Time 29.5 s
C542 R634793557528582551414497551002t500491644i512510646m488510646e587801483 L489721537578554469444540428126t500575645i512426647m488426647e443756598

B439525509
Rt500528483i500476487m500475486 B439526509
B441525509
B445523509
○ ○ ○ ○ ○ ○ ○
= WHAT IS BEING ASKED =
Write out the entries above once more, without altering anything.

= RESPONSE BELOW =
Time 29.5 s
C542 R634793557528582551414497551002t500491644i512510646m488510646e587801483 L489721537578554469444540428126t500575645i512426647m488426647e443756598

B439525509
Rt500528483i500476487m500475486 B439526509
B441525509
B445523509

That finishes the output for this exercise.